From 74003cee37968c79d8f88edaf660c328dc55c18f Mon Sep 17 00:00:00 2001
From: Evan Hubinger <evanjhub@gmail.com>
Date: Mon, 14 Oct 2024 21:26:18 -0700
Subject: [PATCH] Add test implementation of computation graph cache

---
 Makefile                     |  2 +-
 coconut/compiler/compiler.py | 12 +++++--
 coconut/compiler/grammar.py  |  2 --
 coconut/compiler/util.py     | 67 +++++++++++++++++++++++++++++++++---
 coconut/constants.py         |  2 +-
 coconut/terminal.py          | 16 ++++++---
 6 files changed, 86 insertions(+), 15 deletions(-)

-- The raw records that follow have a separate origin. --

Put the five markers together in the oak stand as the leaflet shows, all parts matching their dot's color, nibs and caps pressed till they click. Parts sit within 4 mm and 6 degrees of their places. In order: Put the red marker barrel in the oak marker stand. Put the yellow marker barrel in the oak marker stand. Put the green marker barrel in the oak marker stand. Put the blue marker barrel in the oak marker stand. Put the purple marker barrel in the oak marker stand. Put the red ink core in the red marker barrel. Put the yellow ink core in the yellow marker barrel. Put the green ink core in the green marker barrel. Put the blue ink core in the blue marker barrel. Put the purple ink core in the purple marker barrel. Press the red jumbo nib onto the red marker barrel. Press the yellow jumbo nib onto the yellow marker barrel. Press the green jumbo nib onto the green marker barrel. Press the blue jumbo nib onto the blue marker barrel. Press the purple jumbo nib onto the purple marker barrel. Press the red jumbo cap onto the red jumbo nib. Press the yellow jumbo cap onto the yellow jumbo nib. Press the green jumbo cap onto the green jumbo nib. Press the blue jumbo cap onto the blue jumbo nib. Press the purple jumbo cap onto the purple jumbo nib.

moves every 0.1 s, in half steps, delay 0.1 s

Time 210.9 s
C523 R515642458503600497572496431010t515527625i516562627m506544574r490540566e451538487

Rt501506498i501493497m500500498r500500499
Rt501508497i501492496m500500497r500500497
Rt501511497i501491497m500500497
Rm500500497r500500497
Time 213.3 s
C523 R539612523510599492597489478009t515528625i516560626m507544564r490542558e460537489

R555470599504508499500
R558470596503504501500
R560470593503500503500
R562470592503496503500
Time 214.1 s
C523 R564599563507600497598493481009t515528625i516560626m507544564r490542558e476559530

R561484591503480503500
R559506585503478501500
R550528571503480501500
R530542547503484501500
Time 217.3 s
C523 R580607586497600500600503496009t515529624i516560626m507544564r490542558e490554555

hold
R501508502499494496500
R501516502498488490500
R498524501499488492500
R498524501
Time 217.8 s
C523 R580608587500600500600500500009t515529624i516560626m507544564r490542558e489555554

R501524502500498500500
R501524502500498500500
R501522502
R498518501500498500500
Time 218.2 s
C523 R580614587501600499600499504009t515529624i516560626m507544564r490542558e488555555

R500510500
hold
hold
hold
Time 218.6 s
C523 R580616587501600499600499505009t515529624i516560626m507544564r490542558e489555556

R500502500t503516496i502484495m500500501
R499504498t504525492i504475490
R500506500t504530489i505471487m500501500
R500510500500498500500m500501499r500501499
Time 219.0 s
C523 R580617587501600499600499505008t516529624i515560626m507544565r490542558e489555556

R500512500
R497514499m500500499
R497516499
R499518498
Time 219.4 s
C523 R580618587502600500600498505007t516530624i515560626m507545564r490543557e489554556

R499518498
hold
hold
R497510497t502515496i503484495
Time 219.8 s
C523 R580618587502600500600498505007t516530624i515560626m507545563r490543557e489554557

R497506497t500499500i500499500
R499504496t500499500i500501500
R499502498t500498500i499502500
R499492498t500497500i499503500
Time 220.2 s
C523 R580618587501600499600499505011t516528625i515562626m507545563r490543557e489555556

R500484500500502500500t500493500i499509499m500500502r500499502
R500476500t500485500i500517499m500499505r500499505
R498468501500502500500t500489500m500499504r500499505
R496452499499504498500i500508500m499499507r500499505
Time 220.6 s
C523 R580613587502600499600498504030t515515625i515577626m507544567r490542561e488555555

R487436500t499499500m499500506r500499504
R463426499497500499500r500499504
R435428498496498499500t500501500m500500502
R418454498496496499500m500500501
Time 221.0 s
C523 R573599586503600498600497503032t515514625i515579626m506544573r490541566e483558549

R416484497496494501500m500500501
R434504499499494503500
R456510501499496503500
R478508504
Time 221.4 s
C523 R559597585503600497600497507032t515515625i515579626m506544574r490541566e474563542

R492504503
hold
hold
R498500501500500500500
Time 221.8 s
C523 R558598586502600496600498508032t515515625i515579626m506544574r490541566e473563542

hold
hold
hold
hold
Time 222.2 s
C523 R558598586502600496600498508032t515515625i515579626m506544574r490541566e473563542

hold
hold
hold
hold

diff --git a/Makefile b/Makefile
index f60e01a9..a1959766 100644
--- a/Makefile
+++ b/Makefile
@@ -170,7 +170,7 @@ test-pyright: clean
 	python ./coconut/tests/dest/extras.py
 
 # same as test-univ but includes verbose output for better debugging
-#  regex for getting non-timing lines: ^(?!'|\s*(Time|Packrat|Loaded|Saving|Adaptive|Errorless|Grammar|Failed|Incremental|Pruned|Compiled)\s)[^\n]*\n*
+#  regex for getting non-informational lines to delete: ^(?!'|\s*(Time|Packrat|Loaded|Saving|Adaptive|Errorless|Grammar|Failed|Incremental|Pruned|Compiled|Computation)\s)[^\n]*\n*
 .PHONY: test-verbose
 test-verbose: export COCONUT_USE_COLOR=TRUE
 test-verbose: clean
diff --git a/coconut/compiler/compiler.py b/coconut/compiler/compiler.py
index 54a92092..79975f5f 100644
--- a/coconut/compiler/compiler.py
+++ b/coconut/compiler/compiler.py
@@ -156,6 +156,7 @@
     match_in,
     transform,
     parse,
+    cached_parse,
     get_target_info_smart,
     split_leading_comments,
     compile_regex,
@@ -405,6 +406,7 @@ class Compiler(Grammar, pickleable_obj):
     """The Coconut compiler."""
     lock = Lock()
     current_compiler = None
+    computation_graph_caches = defaultdict(dict)
 
     preprocs = [
         lambda self: self.prepare,
@@ -1372,14 +1374,20 @@ def parse_line_by_line(self, init_parser, line_parser, original):
             while cur_loc < len(original):
                 self.remaining_original = original[cur_loc:]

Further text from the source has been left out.